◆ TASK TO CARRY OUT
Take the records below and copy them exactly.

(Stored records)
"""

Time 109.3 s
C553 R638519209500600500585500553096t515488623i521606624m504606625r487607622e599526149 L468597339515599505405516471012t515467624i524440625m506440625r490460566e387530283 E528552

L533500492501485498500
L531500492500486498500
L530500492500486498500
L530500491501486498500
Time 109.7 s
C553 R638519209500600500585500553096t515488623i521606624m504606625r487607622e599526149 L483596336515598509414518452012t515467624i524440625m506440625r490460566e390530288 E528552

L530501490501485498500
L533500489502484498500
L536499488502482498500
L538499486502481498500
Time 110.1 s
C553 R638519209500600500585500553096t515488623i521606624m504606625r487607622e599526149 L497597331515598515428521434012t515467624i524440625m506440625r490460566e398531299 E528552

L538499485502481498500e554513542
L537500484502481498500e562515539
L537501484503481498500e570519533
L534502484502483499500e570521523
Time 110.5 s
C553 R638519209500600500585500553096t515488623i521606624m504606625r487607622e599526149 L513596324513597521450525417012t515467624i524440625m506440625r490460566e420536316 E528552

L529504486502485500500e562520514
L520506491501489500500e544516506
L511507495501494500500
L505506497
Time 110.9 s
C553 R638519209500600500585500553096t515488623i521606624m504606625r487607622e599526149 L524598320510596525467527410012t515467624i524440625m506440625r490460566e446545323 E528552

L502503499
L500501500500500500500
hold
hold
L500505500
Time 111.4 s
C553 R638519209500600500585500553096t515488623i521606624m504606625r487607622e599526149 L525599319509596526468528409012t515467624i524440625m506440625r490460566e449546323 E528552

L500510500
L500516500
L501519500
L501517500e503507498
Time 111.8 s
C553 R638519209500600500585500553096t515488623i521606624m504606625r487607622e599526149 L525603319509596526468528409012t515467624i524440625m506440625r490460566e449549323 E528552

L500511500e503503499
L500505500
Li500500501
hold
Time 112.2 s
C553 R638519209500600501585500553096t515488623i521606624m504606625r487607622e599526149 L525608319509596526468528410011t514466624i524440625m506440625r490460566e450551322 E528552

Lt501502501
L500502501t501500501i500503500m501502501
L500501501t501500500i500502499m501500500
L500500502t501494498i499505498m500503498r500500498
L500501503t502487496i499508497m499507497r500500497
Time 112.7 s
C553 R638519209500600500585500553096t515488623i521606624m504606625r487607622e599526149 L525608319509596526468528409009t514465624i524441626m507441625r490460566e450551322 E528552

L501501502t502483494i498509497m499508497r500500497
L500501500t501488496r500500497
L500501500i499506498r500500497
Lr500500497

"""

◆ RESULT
Time 109.3 s
C553 R638519209500600500585500553096t515488623i521606624m504606625r487607622e599526149 L468597339515599505405516471012t515467624i524440625m506440625r490460566e387530283 E528552

L533500492501485498500
L531500492500486498500
L530500492500486498500
L530500491501486498500
Time 109.7 s
C553 R638519209500600500585500553096t515488623i521606624m504606625r487607622e599526149 L483596336515598509414518452012t515467624i524440625m506440625r490460566e390530288 E528552

L530501490501485498500
L533500489502484498500
L536499488502482498500
L538499486502481498500
Time 110.1 s
C553 R638519209500600500585500553096t515488623i521606624m504606625r487607622e599526149 L497597331515598515428521434012t515467624i524440625m506440625r490460566e398531299 E528552

L538499485502481498500e554513542
L537500484502481498500e562515539
L537501484503481498500e570519533
L534502484502483499500e570521523
Time 110.5 s
C553 R638519209500600500585500553096t515488623i521606624m504606625r487607622e599526149 L513596324513597521450525417012t515467624i524440625m506440625r490460566e420536316 E528552

L529504486502485500500e562520514
L520506491501489500500e544516506
L511507495501494500500
L505506497
Time 110.9 s
C553 R638519209500600500585500553096t515488623i521606624m504606625r487607622e599526149 L524598320510596525467527410012t515467624i524440625m506440625r490460566e446545323 E528552

L502503499
L500501500500500500500
hold
hold
L500505500
Time 111.4 s
C553 R638519209500600500585500553096t515488623i521606624m504606625r487607622e599526149 L525599319509596526468528409012t515467624i524440625m506440625r490460566e449546323 E528552

L500510500
L500516500
L501519500
L501517500e503507498
Time 111.8 s
C553 R638519209500600500585500553096t515488623i521606624m504606625r487607622e599526149 L525603319509596526468528409012t515467624i524440625m506440625r490460566e449549323 E528552

L500511500e503503499
L500505500
Li500500501
hold
Time 112.2 s
C553 R638519209500600501585500553096t515488623i521606624m504606625r487607622e599526149 L525608319509596526468528410011t514466624i524440625m506440625r490460566e450551322 E528552

Lt501502501
L500502501t501500501i500503500m501502501
L500501501t501500500i500502499m501500500
L500500502t501494498i499505498m500503498r500500498
L500501503t502487496i499508497m499507497r500500497
Time 112.7 s
C553 R638519209500600500585500553096t515488623i521606624m504606625r487607622e599526149 L525608319509596526468528409009t514465624i524441626m507441625r490460566e450551322 E528552

L501501502t502483494i498509497m499508497r500500497
L500501500t501488496r500500497
L500501500i499506498r500500497
Lr500500497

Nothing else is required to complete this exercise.